Bulgaria receives security and reliability. Any country that has such an oil pipeline is protected from many international threats.
Bulgaria receives an advantage in energy security. Clearly, Bulgaria and Greece are countries that will be very important for energy shipments in the future. Is there a better role for our countries in the context of the common European processes that are developing in this direction?
Thirdly, our countries, our people and our businesses will benefit from the economic development opportunities derived from such a project. Involvement in construction, transportation and transit means many more economic leverages for each of the parties. This project will have a much more significant social effect if it is completed before the deadline we have set.
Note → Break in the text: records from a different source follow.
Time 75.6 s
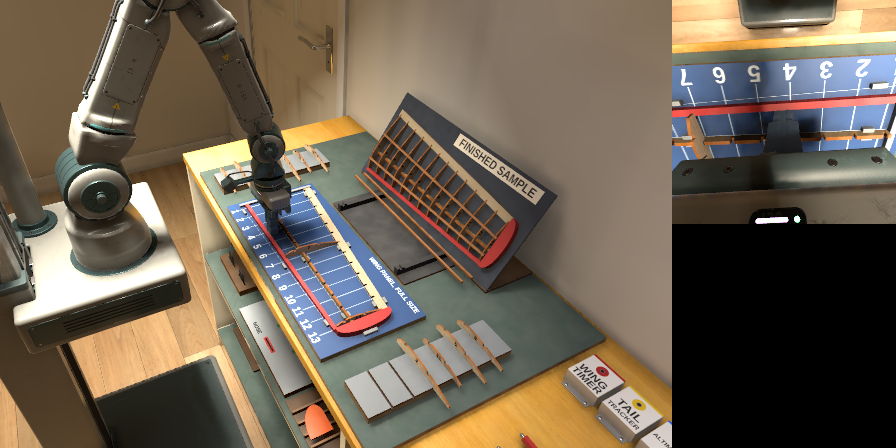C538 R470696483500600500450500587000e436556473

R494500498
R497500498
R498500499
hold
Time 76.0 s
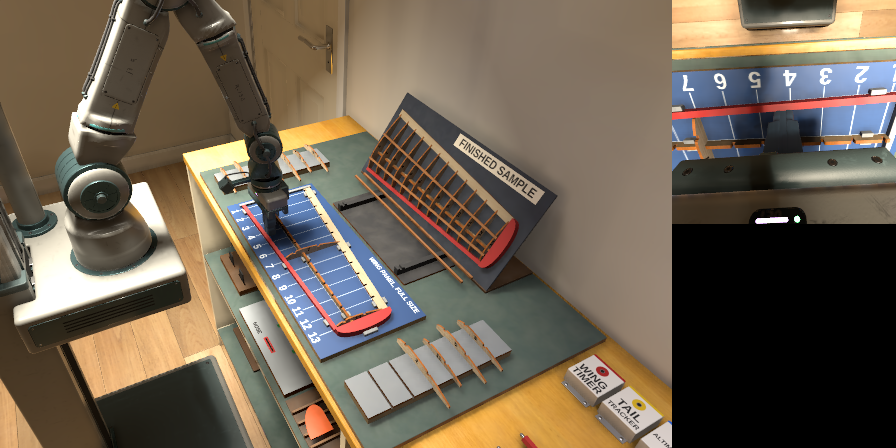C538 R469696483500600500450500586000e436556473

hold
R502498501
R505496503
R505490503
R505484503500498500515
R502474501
Mr Putin: I would like to say that the people of our countries, including Bulgaria, have been informed about the idea for the project and our agreements. Russia has not set any tough terms. We only want such projects with our traditional partners to be fulfilled.
As I told my counterparts, two and a half months ago we decided to build an oil pipeline from Siberia to the Pacific coast, and we launched the project. Work has been underway for two and a half months. We have already laid over 250 km of pipes. In two and a half months. The Burgas-Alexandroupolis pipeline is just 277 km long. And we have been negotiating on it since 1993. The Baku-Ceyhan [pipeline] has been built in the meantime. The Blue Stream gas pipeline has been laid across the bottom of the Black Sea to Turkey. If we continue cooperating with our traditional partners like this, there will be no result. All routes will bypass us. And this will mean lost profits, both political and economic. You should not think that someone is looking for any special advantages. Any project in the modern world has to be first of all economically efficient. Specialists will have to work on it. The political will to carry out this project, as well as other similar projects, has been formulated today in the declaration we adopted.